Sunny Goggles is the program coordinator for the Shoshone Arapaho Tribal Substance Abuse Court. She gathers statistics like these for area prevention programs. Goggles says she thinks mentorship will be more effective than lectures in preventing alcohol abuse in young people, because they’re social creatures.

GOGGLES: People trying to work on their substance abuse issues here in the community, they struggle because they have great support to get them drunk. They have great support to use. They have great support for them to get involved in negativity.

MARTINEZ: Goggles is 36, and she says many of her peers are already dying from liver complications. And since young people make up half of the population on the Wind River Reservation, she says focusing on positively empowering students is just a good use of resources.

Seventeen-year-old Latia Tendore is training to be an ESCAPE mentor. She shares a lot of the same concerns.

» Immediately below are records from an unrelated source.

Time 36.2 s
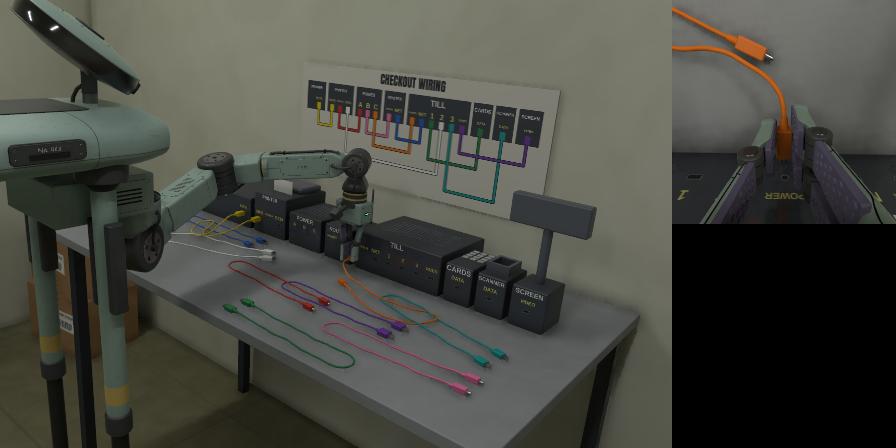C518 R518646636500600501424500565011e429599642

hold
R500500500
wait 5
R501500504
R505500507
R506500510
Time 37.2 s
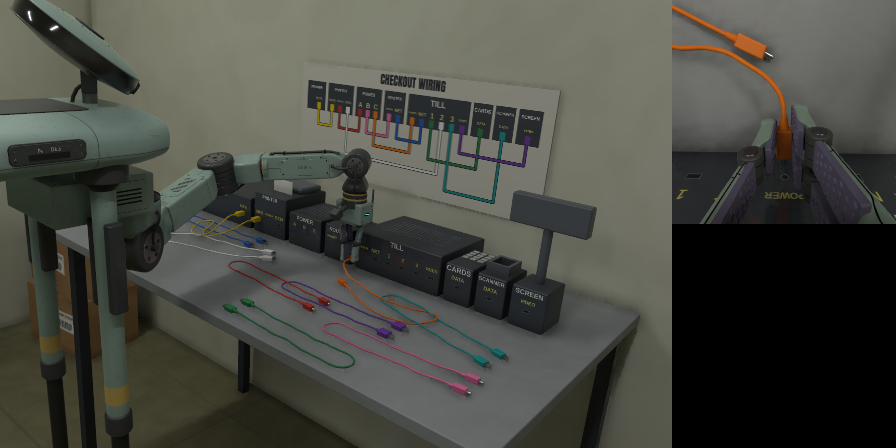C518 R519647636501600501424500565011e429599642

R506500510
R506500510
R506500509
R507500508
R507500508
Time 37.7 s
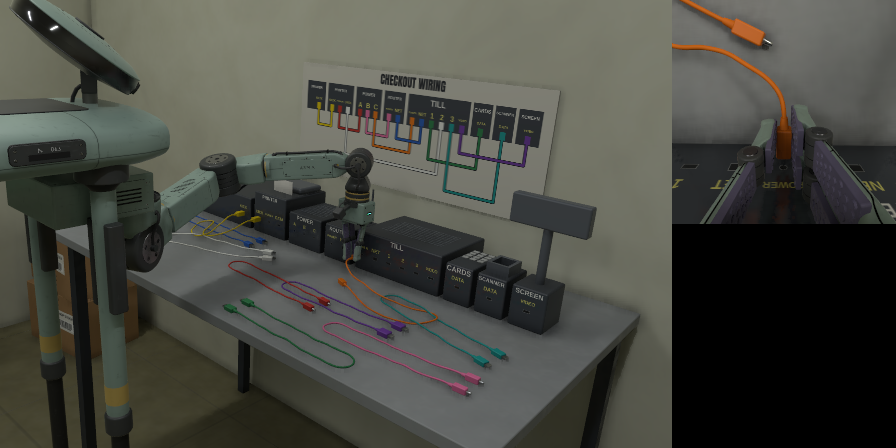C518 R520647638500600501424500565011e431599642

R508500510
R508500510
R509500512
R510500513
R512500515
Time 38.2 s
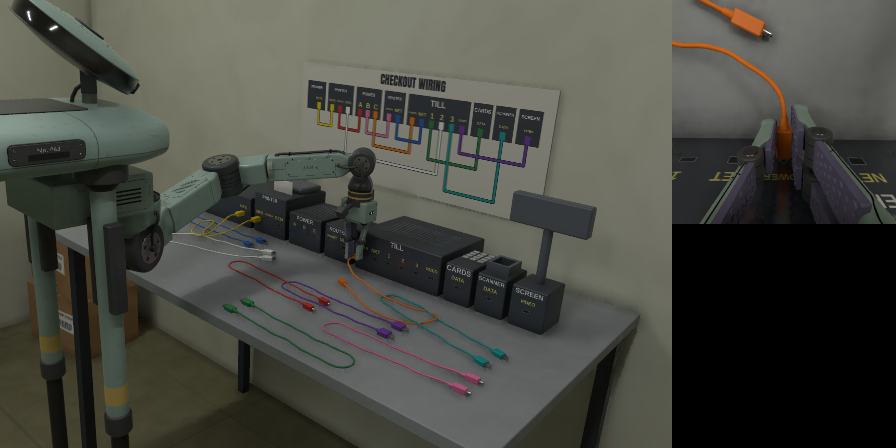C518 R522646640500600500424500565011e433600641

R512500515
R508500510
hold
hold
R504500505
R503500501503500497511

LATIA TENDORE: I’ve seen kids get drunk. They start fighting. And they start saying stuff to people that they love dearly. And if, like, they smoke, and they’re gonna go home and take it back to their siblings. And their siblings are gonna grow up… Because, everybody knows that little kids wanna be just like you.

MARTINEZ: Latia has positive role models in her life – including her Auntie Reinette, who’s works for the smoking prevention program – but Latia understands what a lot of her peers are going through. She says a kids confide in her with their problems already, even when she doesn’t ask.

Thirty-seven students have begun ESCAPE mentor training. They’ll begin leading presentations and working with kids in the fall. Educators say they’re excited to see what a peer-focused program can offer, and hope it will be an effective tool in the prevention toolbox.

For Wyoming Public Radio, I’m Rebecca Martinez.